Comparative evaluation of artificial intelligence models GPT-4 and GPT-3.5 in clinical decision-making in sports surgery and physiotherapy: a cross-sectional study.
作者信息
Saglam Sönmez, Uludag Veysel, Karaduman Zekeriya Okan, Arıcan Mehmet, Yücel Mücahid Osman, Dalaslan Raşit Emin
机构信息
Department of Orthopaedics and Traumatology, Faculty of Medicine, Duzce University, Duzce, Türkiye.

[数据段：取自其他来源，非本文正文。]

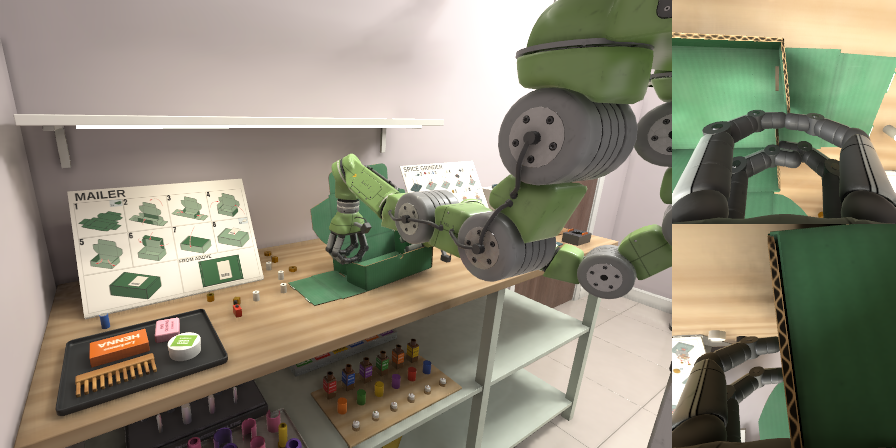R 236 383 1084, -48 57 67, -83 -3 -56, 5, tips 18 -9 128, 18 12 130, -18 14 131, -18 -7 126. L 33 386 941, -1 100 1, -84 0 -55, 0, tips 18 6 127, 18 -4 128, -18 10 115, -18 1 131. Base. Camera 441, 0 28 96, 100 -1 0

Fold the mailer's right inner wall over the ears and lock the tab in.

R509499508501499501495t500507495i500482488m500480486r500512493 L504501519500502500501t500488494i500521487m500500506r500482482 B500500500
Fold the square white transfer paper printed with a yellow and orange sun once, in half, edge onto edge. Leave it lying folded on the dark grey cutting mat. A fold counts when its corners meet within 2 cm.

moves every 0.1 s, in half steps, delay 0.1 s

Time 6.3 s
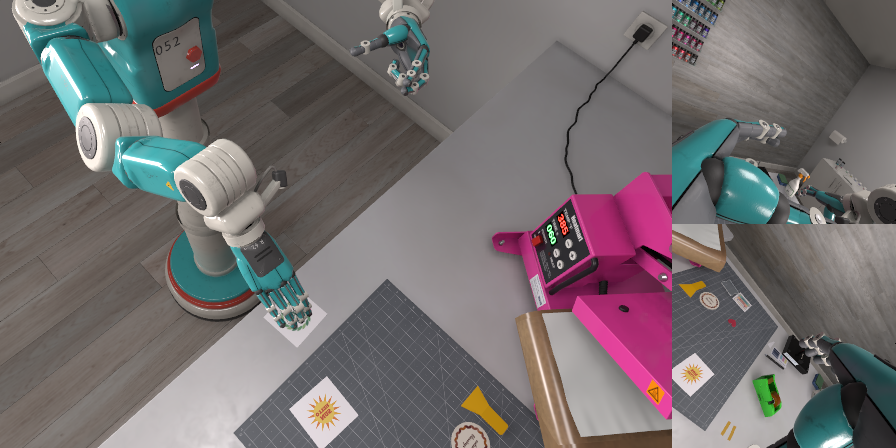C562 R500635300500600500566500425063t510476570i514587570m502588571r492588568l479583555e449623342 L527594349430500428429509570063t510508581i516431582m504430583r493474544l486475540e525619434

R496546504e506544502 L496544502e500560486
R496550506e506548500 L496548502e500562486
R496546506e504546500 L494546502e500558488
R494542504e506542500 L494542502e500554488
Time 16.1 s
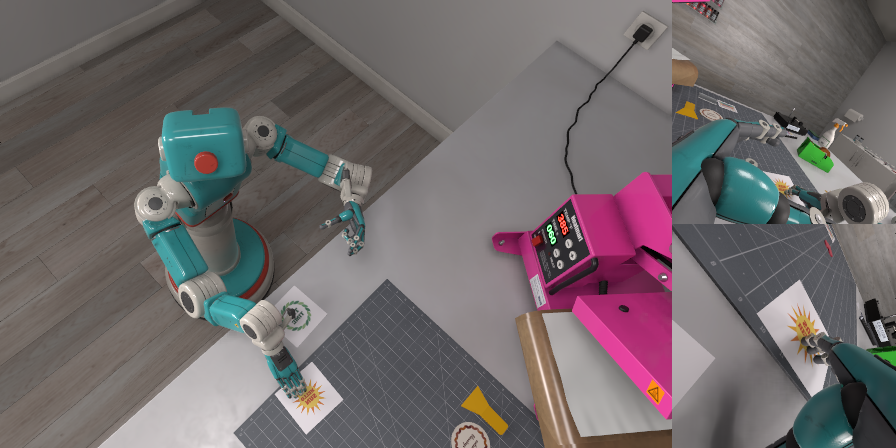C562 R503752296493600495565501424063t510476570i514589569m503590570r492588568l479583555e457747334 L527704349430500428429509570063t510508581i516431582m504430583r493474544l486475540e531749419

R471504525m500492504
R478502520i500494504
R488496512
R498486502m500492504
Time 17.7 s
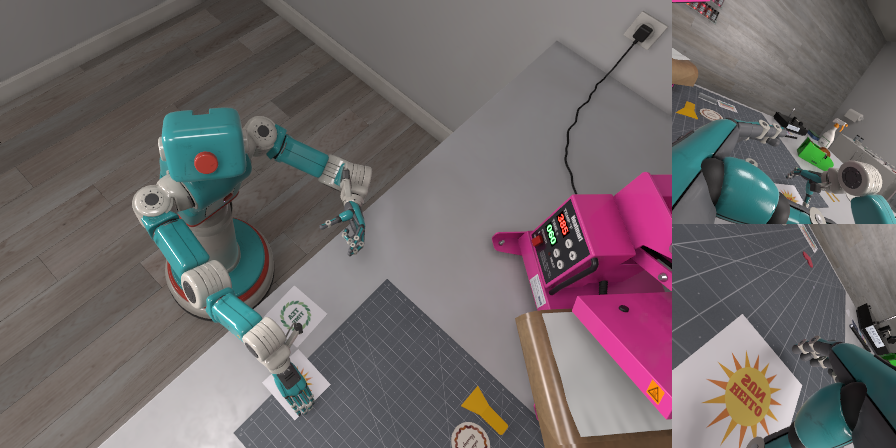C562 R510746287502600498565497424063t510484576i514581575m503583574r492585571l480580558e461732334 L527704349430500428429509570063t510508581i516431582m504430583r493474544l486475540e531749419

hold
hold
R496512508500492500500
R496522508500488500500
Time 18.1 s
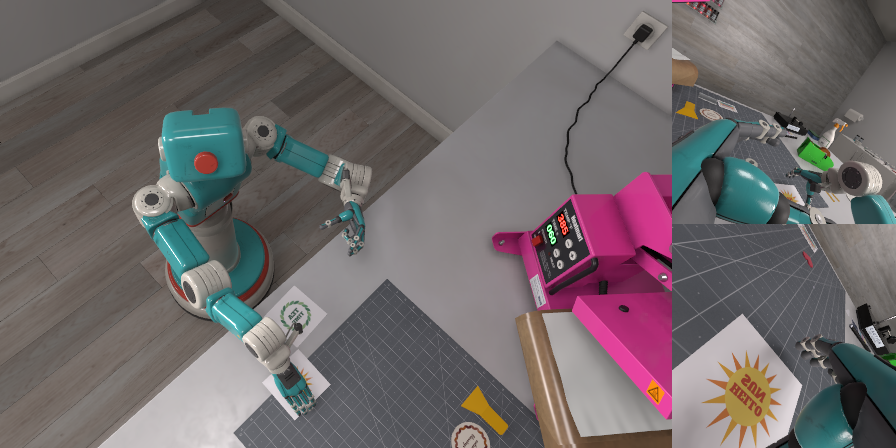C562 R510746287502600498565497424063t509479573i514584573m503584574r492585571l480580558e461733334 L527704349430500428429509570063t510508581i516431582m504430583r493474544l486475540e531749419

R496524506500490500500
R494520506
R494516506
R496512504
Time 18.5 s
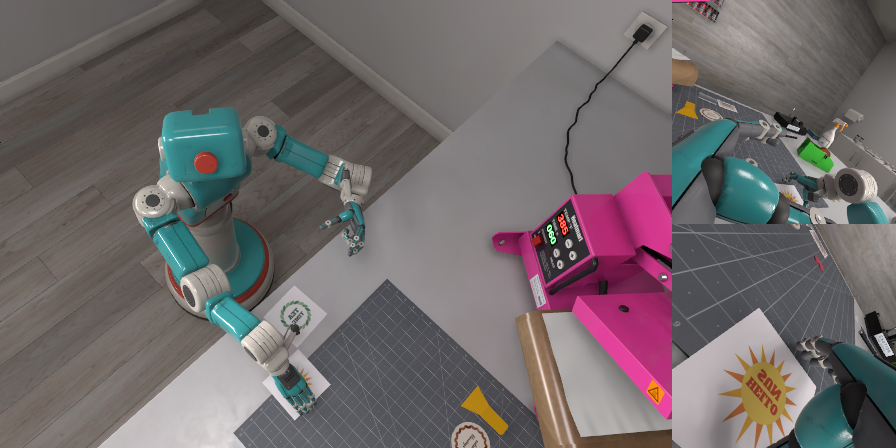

Department of Physiotherapy and Rehabilitation, Faculty of Health Sciences, Duzce University, Duzce, Türkiye.
出版信息
BMC Med Inform Decis Mak. 2025 Apr 14;25(1):163. doi: 10.1186/s12911-025-02996-8.
BACKGROUND
The integration of artificial intelligence (AI) in healthcare has rapidly expanded, particularly in clinical decision-making. Large language models (LLMs) such as GPT-4 and GPT-3.5 have shown potential in various medical applications, including diagnostics and treatment planning. However, their efficacy in specialized fields like sports surgery and physiotherapy remains underexplored. This study aims to compare the performance of GPT-4 and GPT-3.5 in clinical decision-making within these domains using a structured assessment approach.
METHODS
This cross-sectional study included 56 professionals specializing in sports surgery and physiotherapy. Participants evaluated 10 standardized clinical scenarios generated by GPT-4 and GPT-3.5 using a 5-point Likert scale. The scenarios encompassed common musculoskeletal conditions, and assessments focused on diagnostic accuracy, treatment appropriateness, surgical technique detailing, and rehabilitation plan suitability. Data were collected anonymously via Google Forms. Statistical analysis included paired t-tests for direct model comparisons, one-way ANOVA to assess performance across multiple criteria, and Cronbach's alpha to evaluate inter-rater reliability.
RESULTS
GPT-4 significantly outperformed GPT-3.5 across all evaluated criteria. Paired t-test results (t(55) = 10.45, p < 0.001) demonstrated that GPT-4 provided more accurate diagnoses, superior treatment plans, and more detailed surgical recommendations. ANOVA results confirmed the higher suitability of GPT-4 in treatment planning (F(1, 55) = 35.22, p < 0.001) and rehabilitation protocols (F(1, 55) = 32.10, p < 0.001). Cronbach's alpha values indicated higher internal consistency for GPT-4 (α = 0.478) compared to GPT-3.5 (α = 0.234), reflecting more reliable performance.
CONCLUSIONS
GPT-4 demonstrates superior performance compared to GPT-3.5 in clinical decision-making for sports surgery and physiotherapy. These findings suggest that advanced AI models can aid in diagnostic accuracy, treatment planning, and rehabilitation strategies. However, AI should function as a decision-support tool rather than a substitute for expert clinical judgment. Future studies should explore the integration of AI into real-world clinical workflows, validate findings using larger datasets, and compare additional AI models beyond the GPT series.
背景
人工智能(AI)在医疗保健领域的整合迅速扩展,尤其是在临床决策方面。诸如GPT - 4和GPT - 3.5等大型语言模型在包括诊断和治疗规划在内的各种医学应用中已显示出潜力。然而,它们在运动外科和物理治疗等专业领域的功效仍未得到充分探索。本研究旨在使用结构化评估方法比较GPT - 4和GPT - 3.5在这些领域临床决策中的表现。
方法
这项横断面研究纳入了56名运动外科和物理治疗专业人员。参与者使用5点李克特量表对GPT - 4和GPT - 3.5生成的10个标准化临床场景进行评估。这些场景涵盖常见的肌肉骨骼疾病,评估重点在于诊断准确性、治疗适当性、手术技术细节以及康复计划适用性。数据通过谷歌表单匿名收集。统计分析包括用于直接模型比较的配对t检验、用于评估多个标准下表现的单因素方差分析以及用于评估评分者间信度的克朗巴哈系数。
结果
在所有评估标准上,GPT - 4的表现均显著优于GPT - 3.5。配对t检验结果(t(55) = 10.45,p < 0.001)表明,GPT - 4提供了更准确的诊断、更优的治疗方案以及更详细的手术建议。方差分析结果证实GPT - 4在治疗规划(F(1, 55) = 35.22,p < 0.001)和康复方案(F(1, 55) = 32.10,p < 0.001)方面具有更高的适用性。克朗巴哈系数值表明,与GPT - 3.5(α = 0.234)相比,GPT - 4具有更高的内部一致性(α = 0.478),反映出其表现更可靠。
结论
在运动外科和物理治疗的临床决策中,GPT - 4的表现优于GPT - 3.5。这些发现表明先进的人工智能模型可有助于提高诊断准确性、治疗规划和康复策略。然而,人工智能应作为决策支持工具,而非替代专家临床判断。未来的研究应探索将人工智能整合到实际临床工作流程中,使用更大的数据集验证研究结果,并比较GPT系列之外的其他人工智能模型。